Most Cat people are comfortable (on their terms obviously) with one on one interactions.  With enough time and space a Cat person can actually become semi-comfortable (and I stress the word - SEMI) around a Dog (and notice the word "a" - meaning ONE DOG).   I illustrated this in the first blog with Nellie (our black lab) and Freckles (our Calico Cat).  Even this one on one interaction is "Cat driven" - meaning ... WHEN ... the Cat person feels "in cat-control", THEN (and only then) will there be an interaction.

The problem multiplies exponentially when additional dogs are added to the picture. So how does a Cat person deal with situations with a multiple Dogs? 
How can the Cat person maintain ...... "Cat-control"!

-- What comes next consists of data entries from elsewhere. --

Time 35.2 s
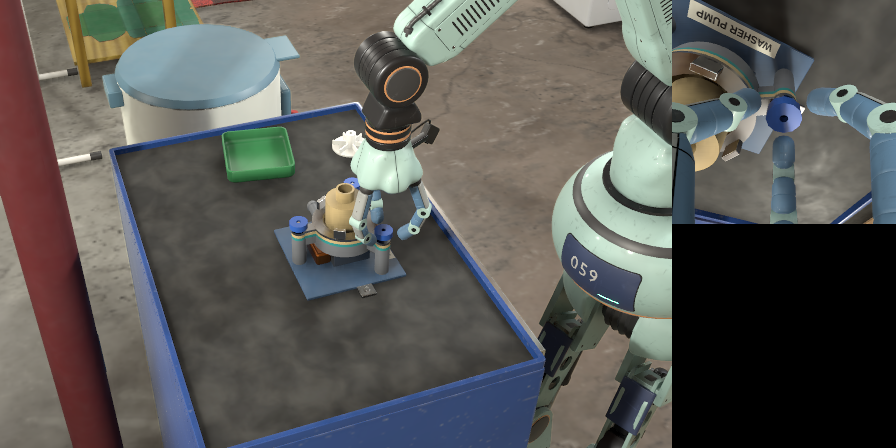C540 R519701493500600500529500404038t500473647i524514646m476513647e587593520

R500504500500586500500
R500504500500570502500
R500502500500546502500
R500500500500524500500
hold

Multiple Dog people could potentially surround the Cat which would provide no path of escape.  Add to that stress, the rapid movement, loud nature, and over excitement of Dog to Dog interaction and you have a formula for Cat "stressure" (that is my word for Cat hair raising pressure).  One of the key's to "Cat-control" is to show NO cat "stressure".

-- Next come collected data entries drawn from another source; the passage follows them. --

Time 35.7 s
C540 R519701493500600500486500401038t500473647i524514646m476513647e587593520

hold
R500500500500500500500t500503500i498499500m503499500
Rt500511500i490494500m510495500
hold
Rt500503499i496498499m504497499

So let's set up a scenario with three couples out to dinner together (this is the toughest of all Cat "stressure" environments because of the amount of time and fixed seating arrangements).  You are the Cat person with four other Dogs and one other Cat (but the other Cat might be a Lion).  What should you do?
First  (and foremost) recognize that the Cat's are outnumbered (but at least you have some alliance with the Lion).  Second, visualize the Dogs as "dumb (and cute) puppies instead of attack Dogs (or even think of them as other Cats).  Third, establish your location (and timing expectations) and always have a contingency exit strategy.

These three fundamentals will help (but not solve) the initial dinner "preliminary pleasantries". But there are other techniques to lower the "stressure":
(1) Avoid too many conversations that involve all the Dogs simultaneously.  Remember they get excited easily, and will raise the conversational levels several decibels.
(2) Sit next to a favorite Dog (the calmest Dog) or the Lion (for protection)
(3) Practice an exit strategy (leave the table for some brief period)
(4) If you have the ability to choose a location - choose your most comfortable setting and preferably a quiet one
(5) Maintain a quiet and consistent "purr" (more about this later)

 A Cat person can survive in a group of Dogs.  It just takes continuous Cat-control.  Remember a Cat person can look like a Lion to a Dog person. :)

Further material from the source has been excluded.